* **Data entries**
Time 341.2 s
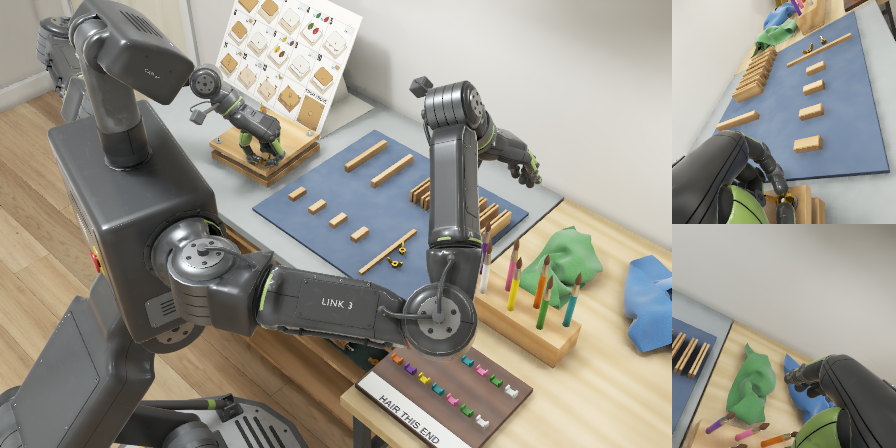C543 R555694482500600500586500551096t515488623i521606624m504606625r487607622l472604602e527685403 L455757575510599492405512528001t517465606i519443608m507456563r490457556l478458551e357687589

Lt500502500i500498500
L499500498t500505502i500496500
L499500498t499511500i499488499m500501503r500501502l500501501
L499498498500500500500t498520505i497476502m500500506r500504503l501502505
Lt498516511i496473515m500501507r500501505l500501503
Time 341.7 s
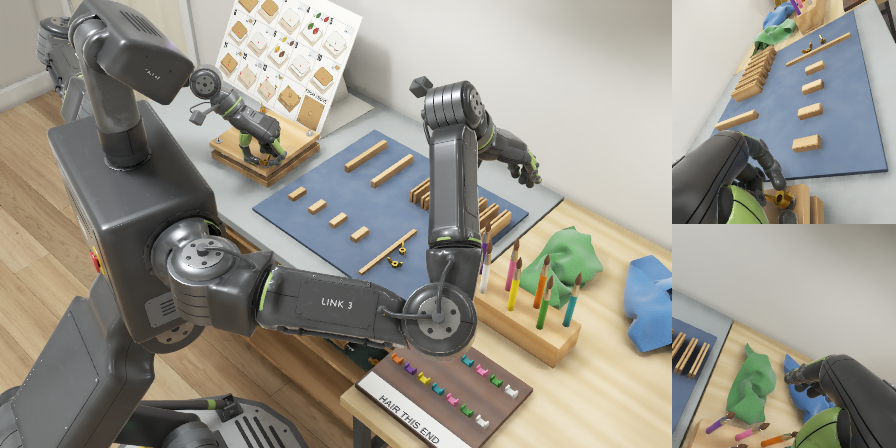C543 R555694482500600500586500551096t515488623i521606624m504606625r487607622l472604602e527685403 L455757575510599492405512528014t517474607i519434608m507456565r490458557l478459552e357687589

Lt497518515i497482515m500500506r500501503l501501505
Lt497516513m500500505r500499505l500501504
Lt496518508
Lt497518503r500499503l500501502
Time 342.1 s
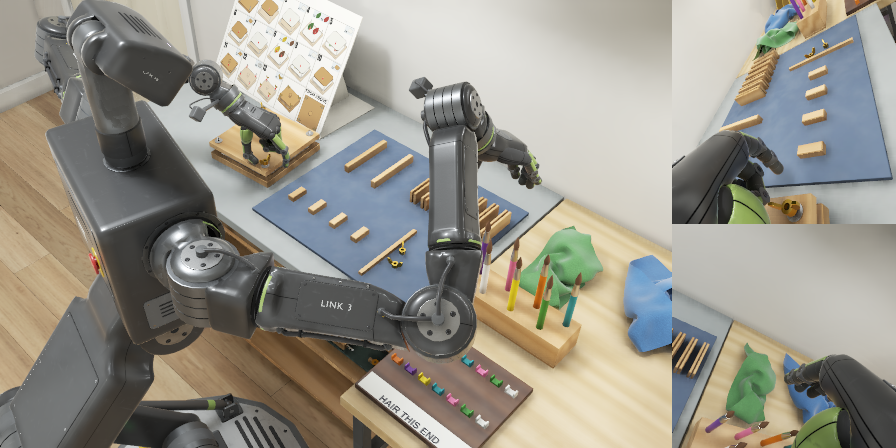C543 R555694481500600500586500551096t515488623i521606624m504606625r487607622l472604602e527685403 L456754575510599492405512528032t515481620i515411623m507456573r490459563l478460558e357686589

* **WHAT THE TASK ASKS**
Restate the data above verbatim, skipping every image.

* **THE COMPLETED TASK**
Time 341.2 s
C543 R555694482500600500586500551096t515488623i521606624m504606625r487607622l472604602e527685403 L455757575510599492405512528001t517465606i519443608m507456563r490457556l478458551e357687589

Lt500502500i500498500
L499500498t500505502i500496500
L499500498t499511500i499488499m500501503r500501502l500501501
L499498498500500500500t498520505i497476502m500500506r500504503l501502505
Lt498516511i496473515m500501507r500501505l500501503
Time 341.7 s
C543 R555694482500600500586500551096t515488623i521606624m504606625r487607622l472604602e527685403 L455757575510599492405512528014t517474607i519434608m507456565r490458557l478459552e357687589

Lt497518515i497482515m500500506r500501503l501501505
Lt497516513m500500505r500499505l500501504
Lt496518508
Lt497518503r500499503l500501502
Time 342.1 s
C543 R555694481500600500586500551096t515488623i521606624m504606625r487607622l472604602e527685403 L456754575510599492405512528032t515481620i515411623m507456573r490459563l478460558e357686589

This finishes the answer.